Why do we use only compatible charts in the Theory of Manifolds?

Question

I couldn't find a duplicate, although I think is a very common question.

Given two charts, ($U_{1},φ_{1}$), ($U_{2},φ_{2}$), on a n-dimensional topological manifold M, such that: $U_{1} \cap U_{2}\neq \emptyset$, we get transition maps:

$φ_{1}\circ φ_{2}^{-1} : φ_{2}(U_{1}\cap U_{2}) \rightarrow φ_{1}(U_{1}\cap U_{2})$, and

$φ_{2}\circ φ_{1}^{-1} : φ_{1}(U_{1}\cap U_{2}) \rightarrow φ_{2}(U_{1}\cap U_{2})$

Two charts, as above, are called compatible if the transition maps, as above, are homeomorphisms. If $U_{1} \cap U_{2} = \emptyset$, then they are compatible.
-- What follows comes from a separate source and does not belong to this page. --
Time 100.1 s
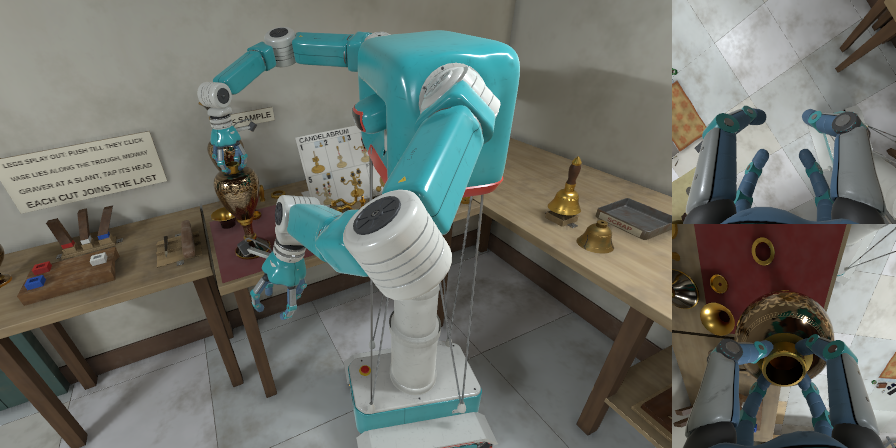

My question is, why do we need this behavior? In addition, if we want to define C$^{\infty}$-compatible charts, why do we need to take transition maps to be smooth, Euclidian mappings?

Answer 1

Imagine taking two nice pieces of tissue and gluing them together with the goal to obtain a larger piece of tissue which is still nice. Then you will put part of the second piece of tissue over part of the first one, make it so that there are no wrinkles and then glue. This basically what is happening with manifolds: you are gluing patches of euclidean space together in such a way that the resulting object is "nice", i.e. is again locally euclidean. If you want nicer objects, you will have to take better behaved gluings (you could accept that the resulting piece of tissue forms an angle somewhere, or you could ask for it to be smooth everywhere...)

Answer 2

Because we want use the charts to define differentiability. Differentiability depending of the choosing of some specific chart will be a nightmare.

Answer 3

Take an inclusion of sets $i:U\to M$, where $U$ is an open set in $\mathbb{R}^n$.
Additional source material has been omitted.